PEKANBARU, datariau.com - Seorang bocah usia 6 tahun bernama Richi Ramadhan (6) yang berkediaman Jalan Tanjung Uban Kelurahan Pesisir Kecamatan Limapuluh meninggalkan dunia akibat penyakit DBD yang dideritanya. Korban meninggal dunia di rumah sakit Santa Maria, Rabu (25/11/2015) kemarin.
Informasi ini disampaikan salah seorang Anggota DPRD Kota Pekanbaru yang bermukim di daerah tersebut H Fatullah. Atas musibah ini, Fatullah meminta dinas terkait lebih aktif mengambil tindakan untuk pencegahan berjatuhnya korban demam berdarah di Kota Pekanbaru saat musim hujan ini.
"Kita turut berduka atas kejadian ini, semoga keluarga korban diberi kesabaran. Dengan kejadian ini kita dari DPRD sangat menyayangkan kinerja Dinas Kesehatan Kota Pekanbaru yang tidak tanggap dan tidak bisa bertindak cepat terhadap korban penderita penyakit demam berdarah," ujar Fatullah saat ditemui di DPRD Pekanbaru, Kamis (26/11/2015).
Seharusnya, kata Fatullah, Diskes Kota Pekanbaru sebelum musim penyakit demam berdarah melanda masyarakat kota Pekanbaru, harus melakukan antispasi terkait bencana demam berdarah. Tindakan yang dilakukan seperti sosialisasi bahaya DBD dengan siklus cuaca yang ada termasuk melakukan fogging.
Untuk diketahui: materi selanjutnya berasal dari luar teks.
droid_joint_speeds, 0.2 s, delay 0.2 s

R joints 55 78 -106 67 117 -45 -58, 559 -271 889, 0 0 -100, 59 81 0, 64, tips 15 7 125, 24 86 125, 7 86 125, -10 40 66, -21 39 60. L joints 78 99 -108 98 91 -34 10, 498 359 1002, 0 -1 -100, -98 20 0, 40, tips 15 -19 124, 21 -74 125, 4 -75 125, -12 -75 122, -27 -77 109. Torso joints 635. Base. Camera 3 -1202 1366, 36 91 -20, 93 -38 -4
"Kita melihat Diskes Pekanbaru tidak bekerja secara maksimal, mana ada kita lihat kegiatan fogging secara merata dan terjadwal di setiap kelurahan. Kalau kinerja Diskes berjalan secara maksimal dan tanggap terhadap bahaya penyakit DBD maka tentu penderita penyakit DBD di kota Pekanbaru semakin berkurang tiap bulannya," ujar Fatullah.
Disamping itu, sambung Fatullah, masyarakat atau organisasi saja selama ini berinisiatif melakukan fogging, namun saat ingin meminjam alat fogging ke Diskes Pekanbaru terkesan dipersulit dan berbelit-belit. "Jadi, bagaimana masyarakat mau membantu dan bekerjasama kalau urusan peminjaman serta urusan lainnya dipersulit," ujar Fatullah.
Namun, kepada masyarakat Fatullah berharap agar tetap menjaga kebersihan lingkungan dan aktifkan kegiatan gotong royong di tengah lingkungan masyarakat. "Kalau ada keluarga yang menderita penyakit DBD cepat bawa ke rumah sakit dan jangan dibiarkan," imbau Fatullah.
Sementara itu, Kadiskes Kota Pekanbaru Elda S Munir saat dikonfirmasi mengatakan, pihak Diskes untuk mengatasipasi penyakit demam berdarah di tengah masyarakat telah melakukan fogging dan sosialisasi kepada masyarakat.
Namun saat ditanya berapa jumlah korban meninggal akibat DBD saat ini dan aturan fogging seperti apa, Kadiskes tidak mengetahui berapa jumlah dan aturannya seperti apa, bahkan Kadiskes menyuruh wartawan untuk berkoordinasi dengan Kabid yang membidangi masalah Demam Berdarah.